Dancers wear fairytale cosumes during a dress rehearsal for the ballet Raffaella
‘It won’t be esoteric, but it will be romantic. . . . It’ll have a fight scene, because we’re counting on half the audience being men," Duncan Stroik says of the new fairy tale ballet, Raffaella.

By the time the Stroiks enlisted Kretzschmar to design the dance, Kurek’s composition was about two-thirds finished. The ensuing collaboration, he says, helped them hone themes, shape characters, even eliminate certain scenes as together the choreographer and the composer refined the basic story.

Each character has his or her own theme, in many cases based on someone important in Raffaella Stroik’s life. For instance, the Emerald Queen, the title character’s main tutor in act two, is inspired by Violette Verdy, the legendary French ballerina for whom Balanchine designed the “Emeralds” movement in his unnamed, 1967 ballet widely remembered as Jewels. Ironically, Jewels was a revolutionary piece, counted today among the first full-length, abstract ballets. Nearly 50 years after its debut, when her students performed the ballet at Indiana University in Bloomington, Verdy chose Raffaella to dance the part that the Russian American master had created for her.

“Raffi felt [Verdy] had “developed her as an artist exponentially,” recalls Isabella LaFreniere, a principal dancer of the New York City Ballet who was a childhood friend of Raffaella and who also studied “the Balanchine aesthetic” under Verdy.

Channeled through Kretzschmar’s artistic vision, that aesthetic distills into Raffaella mainly as a fidelity to the “truth” of the music. When she danced for the NYCB, the company Balanchine co-founded in the 1940s, she says, “I got to experience both in my mind and in my body what great choreography feels like, and what musicality danced feels like.”

“And I’m constantly asking, what is this music asking me to choreograph?” she adds. “I really do look to the music as the template and the guide for the choreography. And sometimes I don’t figure it out right away.”

“What Claire and I both agreed on is, above all, it should simply be beautiful,” in honor of Raffaella, Kurek says. “And nothing more intellectual than that. Just something simple. That’s what it’s about. Beauty, and a mandate to say, ‘Do something beautiful.’”

In designing the set and painting the backdrops, Johnson, trained as an architect, pursued that same vision. Among her sources of inspiration was Rome’s Porto del Popolo, the gate by which most pilgrims during the Renaissance received their first glimpse of the Eternal City.

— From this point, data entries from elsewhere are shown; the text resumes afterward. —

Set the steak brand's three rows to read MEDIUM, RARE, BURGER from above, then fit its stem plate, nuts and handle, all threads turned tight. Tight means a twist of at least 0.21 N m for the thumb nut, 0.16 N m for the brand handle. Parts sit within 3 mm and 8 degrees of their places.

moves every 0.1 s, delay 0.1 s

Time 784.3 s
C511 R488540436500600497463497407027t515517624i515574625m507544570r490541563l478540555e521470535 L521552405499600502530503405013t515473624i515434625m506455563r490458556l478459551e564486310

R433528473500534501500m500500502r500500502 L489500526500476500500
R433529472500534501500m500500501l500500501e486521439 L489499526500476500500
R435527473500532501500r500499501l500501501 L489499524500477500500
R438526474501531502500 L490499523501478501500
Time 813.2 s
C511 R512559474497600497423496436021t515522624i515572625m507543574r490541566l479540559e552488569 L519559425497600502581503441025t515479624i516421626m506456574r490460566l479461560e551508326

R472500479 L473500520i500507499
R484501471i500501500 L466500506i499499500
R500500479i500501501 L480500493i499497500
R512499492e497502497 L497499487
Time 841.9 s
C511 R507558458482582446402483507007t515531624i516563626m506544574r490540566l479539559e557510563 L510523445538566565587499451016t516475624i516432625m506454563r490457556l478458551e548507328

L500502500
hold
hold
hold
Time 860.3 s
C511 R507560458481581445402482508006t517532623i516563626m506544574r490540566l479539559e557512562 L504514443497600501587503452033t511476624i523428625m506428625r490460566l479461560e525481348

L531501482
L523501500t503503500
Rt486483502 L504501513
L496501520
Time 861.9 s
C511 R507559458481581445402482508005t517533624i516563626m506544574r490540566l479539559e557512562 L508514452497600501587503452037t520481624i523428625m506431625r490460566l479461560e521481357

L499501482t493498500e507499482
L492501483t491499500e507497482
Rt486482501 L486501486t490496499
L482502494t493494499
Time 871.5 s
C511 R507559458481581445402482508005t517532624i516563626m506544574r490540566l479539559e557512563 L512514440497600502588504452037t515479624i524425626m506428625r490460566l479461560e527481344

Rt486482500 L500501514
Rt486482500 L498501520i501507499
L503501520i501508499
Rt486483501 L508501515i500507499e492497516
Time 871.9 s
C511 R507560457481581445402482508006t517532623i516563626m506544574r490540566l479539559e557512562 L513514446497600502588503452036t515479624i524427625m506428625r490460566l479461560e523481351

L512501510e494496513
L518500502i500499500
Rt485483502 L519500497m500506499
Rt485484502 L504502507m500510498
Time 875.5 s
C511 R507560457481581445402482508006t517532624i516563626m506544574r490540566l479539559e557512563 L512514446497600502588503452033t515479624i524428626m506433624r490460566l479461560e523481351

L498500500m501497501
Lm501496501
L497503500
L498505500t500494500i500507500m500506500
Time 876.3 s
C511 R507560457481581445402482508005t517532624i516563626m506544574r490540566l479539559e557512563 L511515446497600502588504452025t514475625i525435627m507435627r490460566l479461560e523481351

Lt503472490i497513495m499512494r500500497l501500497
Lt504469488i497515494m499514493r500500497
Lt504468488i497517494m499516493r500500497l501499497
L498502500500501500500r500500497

She credits the idea to one of her younger sisters, Maddalena, a Notre Dame architecture student who had just finished her year of study in Rome. They were sitting in the “piazza of the people,” Johnson says, contemplating its monumental scale and the pair of churches at its southern end, one regarded as the “church of the artists” and the other dedicated to Our Lady of the Miracle, and the idea came forth. What about this? Another minor epiphany in the ballet’s collective creative adventure.

“I’m awestruck by how this whole production is coming from the hearts of two loving parents,” says Kretzschmar.

“I’m just at this moment grateful . . . we can have a moment to remember Rafaella, to enjoy a ballet together on a summer night in South Bend, Indiana,” Ruth Stroik replies.

And the way to do that, adds LaFreniere, who was injured in June while preparing to tell her friend’s story in dance, is not to look for anything. Just sit back and take in a classic story told live and in person, but without words.

“What’s so special about art is it’s subjective,” LaFreniere says. “Everyone comes home with a different feeling, a different emotion, a different inspiration. And that’s why it’s so important, and still so relevant.”


John Nagy is managing editor of this magazine.